There are letters of my own that I have tucked away… a letter from my Dad on my 16th birthday, letters from my mom on those occasions as well as one she wrote to me while I was about to give birth to Amy, letters from Amy when she was away from home, letters from my grandfather addressed specifically to “Miss Susan”… all treasures, each and every one!
So I sit, pen in hand and paper in front of me, savoring the feel of the ink gliding over the paper as I write about life’s events. I smile and laugh to myself as I write some of the words. My breathing is slow and relaxed. When I am done, I feel a sense of accomplishment as I fold the paper and tuck it into a stamped envelope.
I mailed my “little ray of sunshine” this morning in the cold drizzle that precedes our snowfall.

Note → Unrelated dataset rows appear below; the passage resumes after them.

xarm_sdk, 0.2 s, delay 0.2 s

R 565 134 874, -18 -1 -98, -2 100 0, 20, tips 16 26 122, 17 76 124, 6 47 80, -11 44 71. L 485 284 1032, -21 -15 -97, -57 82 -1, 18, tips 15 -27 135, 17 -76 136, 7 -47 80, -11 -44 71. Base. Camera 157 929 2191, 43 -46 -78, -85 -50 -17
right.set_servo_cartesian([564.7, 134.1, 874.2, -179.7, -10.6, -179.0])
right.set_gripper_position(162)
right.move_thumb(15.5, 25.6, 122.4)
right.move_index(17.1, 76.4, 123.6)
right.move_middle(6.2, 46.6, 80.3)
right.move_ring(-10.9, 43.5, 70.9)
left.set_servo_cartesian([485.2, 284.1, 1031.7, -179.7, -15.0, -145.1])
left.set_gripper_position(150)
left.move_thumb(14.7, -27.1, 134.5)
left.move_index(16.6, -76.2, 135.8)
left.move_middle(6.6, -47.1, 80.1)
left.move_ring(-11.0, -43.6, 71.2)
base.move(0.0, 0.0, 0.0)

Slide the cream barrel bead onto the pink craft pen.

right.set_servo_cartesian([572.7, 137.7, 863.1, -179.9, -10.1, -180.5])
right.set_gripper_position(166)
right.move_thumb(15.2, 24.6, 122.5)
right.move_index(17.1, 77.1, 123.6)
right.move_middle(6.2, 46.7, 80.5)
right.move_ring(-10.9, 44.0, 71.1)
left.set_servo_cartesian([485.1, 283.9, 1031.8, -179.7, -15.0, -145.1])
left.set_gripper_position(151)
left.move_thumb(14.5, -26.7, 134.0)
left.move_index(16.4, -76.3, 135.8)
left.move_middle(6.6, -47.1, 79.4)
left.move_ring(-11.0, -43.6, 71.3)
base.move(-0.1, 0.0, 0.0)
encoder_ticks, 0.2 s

I know the reaction when it is taken from it’s destination mailbox, for it will be like mine. The catch of breath, the anticipation for what might be held in those pages, the absolute need to open and read it immediately even if it DOES mean standing stock still in the middle of a sidewalk downtown. Or in Ma’s case, it may be tucked into a pocket in anticipation of sitting down with a cup of coffee when returning home and savoring it at leisure. It will be read and re-read and then read again many times over. I can’t imagine that anyone who gets such a letter can react any differently.
I admit to depending on email for most of my written communication with family and friends as they do with me. It’s immediate and gets the news to them pronto. I use my blog to write about the other “little” things in my life so that they can be shared with them and others who might happen to read my posts. Phone calls are plentiful.
But there’s still something about a handwritten letter that hasn’t lost it’s punch over the years even though that form of communication has been mostly long forgotten.
The sad thing is that so many may not ever know… because it IS a lost art!